Nicht mehr so schnell, leise brummend, fuhr Dr. Bouth durch die Nacht. Es wurde kalt im Wagen. Er stellte die Klimaanlage herum, und mollige Wärme durchzog das Innere des Autos. Einmal bewegte sich Mabel. Sie drehte sich herum und legte den Kopf an Ralfs Schulter. Er hielt still, bemühte sich, die Schulter beim Steuern nicht zu bewegen und schaltete mit der linken Hand.

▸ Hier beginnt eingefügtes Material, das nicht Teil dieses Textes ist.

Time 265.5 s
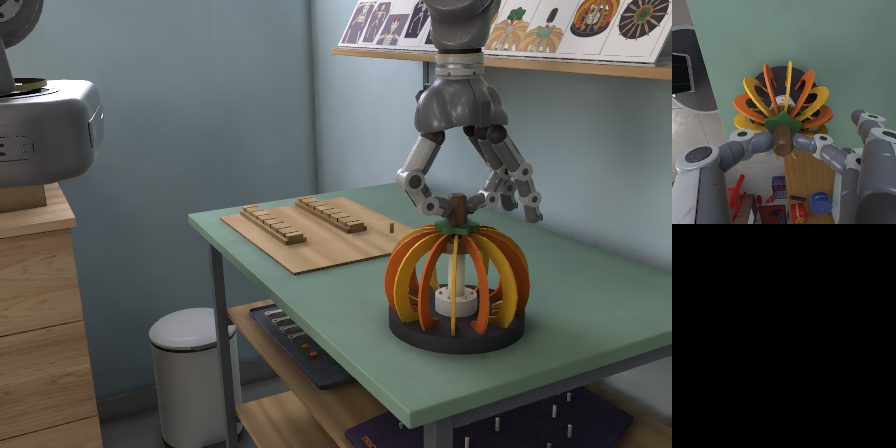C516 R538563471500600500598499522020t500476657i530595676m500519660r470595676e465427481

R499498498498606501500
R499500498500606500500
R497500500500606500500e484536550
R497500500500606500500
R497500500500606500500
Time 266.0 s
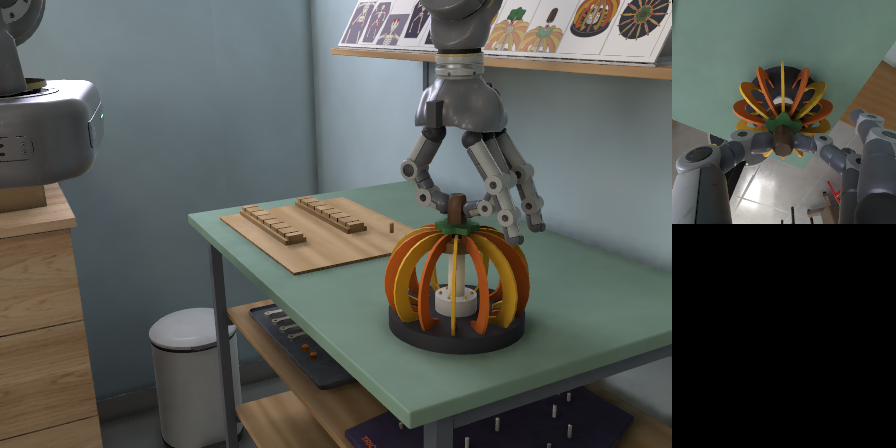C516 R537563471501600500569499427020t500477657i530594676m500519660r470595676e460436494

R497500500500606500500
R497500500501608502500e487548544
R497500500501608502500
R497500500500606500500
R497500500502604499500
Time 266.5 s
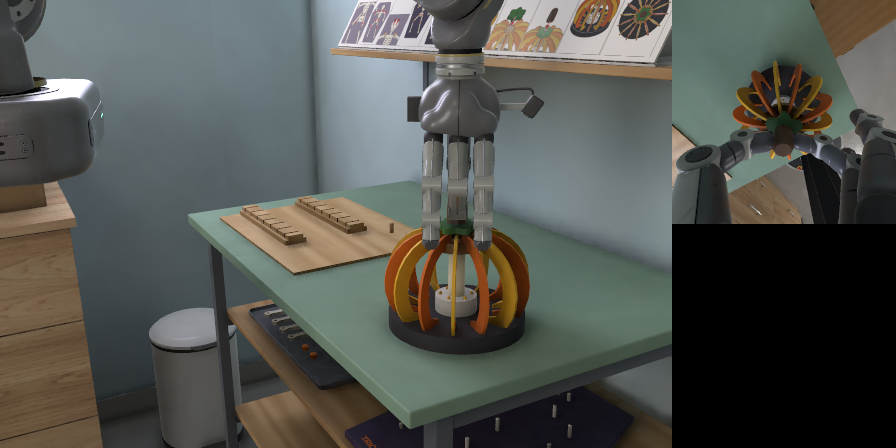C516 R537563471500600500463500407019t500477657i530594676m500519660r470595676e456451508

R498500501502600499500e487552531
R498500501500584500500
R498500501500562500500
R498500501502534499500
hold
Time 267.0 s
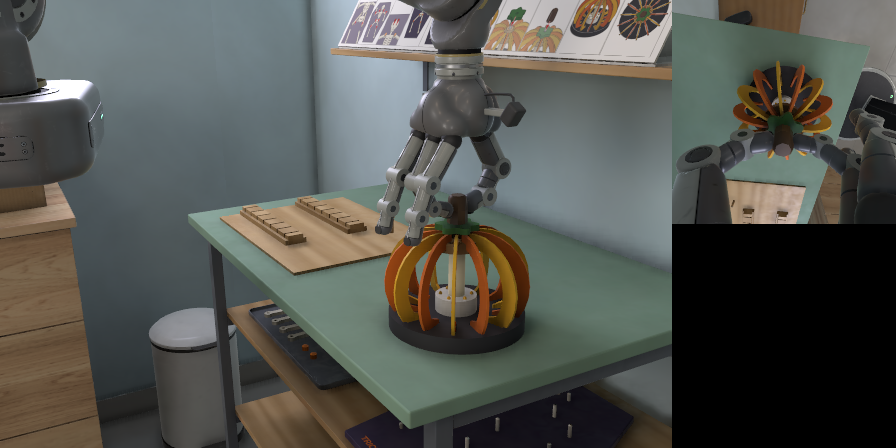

Er umfuhr Santa Fe und bog in eine Straße ein, die schmal und oft gewunden sich durch das Gebirge quälte.

Langsam rollte der Wagen durch die in der Dunkelheit bizarren Schluchten.

Es waren Wege, die nur wenige kannten und an deren Ende die Kette mehrfach hintereinander gestaffelter Militärposten lag.

*

Vierzig-Kilometer von Santa Fe liegt Alamos.

Zuerst war hier nichts. Nichts als Felsen, ein riesiger Canon, bewachsen mit Pappeln, die spanisch Los Alamos heißen und der von den spanischen Entdeckern so getauft wurde. Er war ein Canon wie alle anderen hier in der Gegend, durch abrupte Felsabstürze von über fünfzig Meter Tiefe voneinander getrennte Hochplateaus, deren Anblick zu den schönsten und gewaltigsten Naturbildern gehört, die unsere Erde dem menschlichen Auge zu bieten hat.

Canon Los Alamos ist nur eine Felsenschlucht inmitten der vielen anderen, die nebeneinander von Ost nach West auf den Rio Grande zulaufen. Pajarito, Water, Frijoles, Bayo, Pueblo, Guaje, Valle und Sandia sind Nebentäler, die alle zum Los Alamos gehören und ein Gewirr von Schluchten bilden, in denen sich nur die Eingeweihtesten zurechtfinden.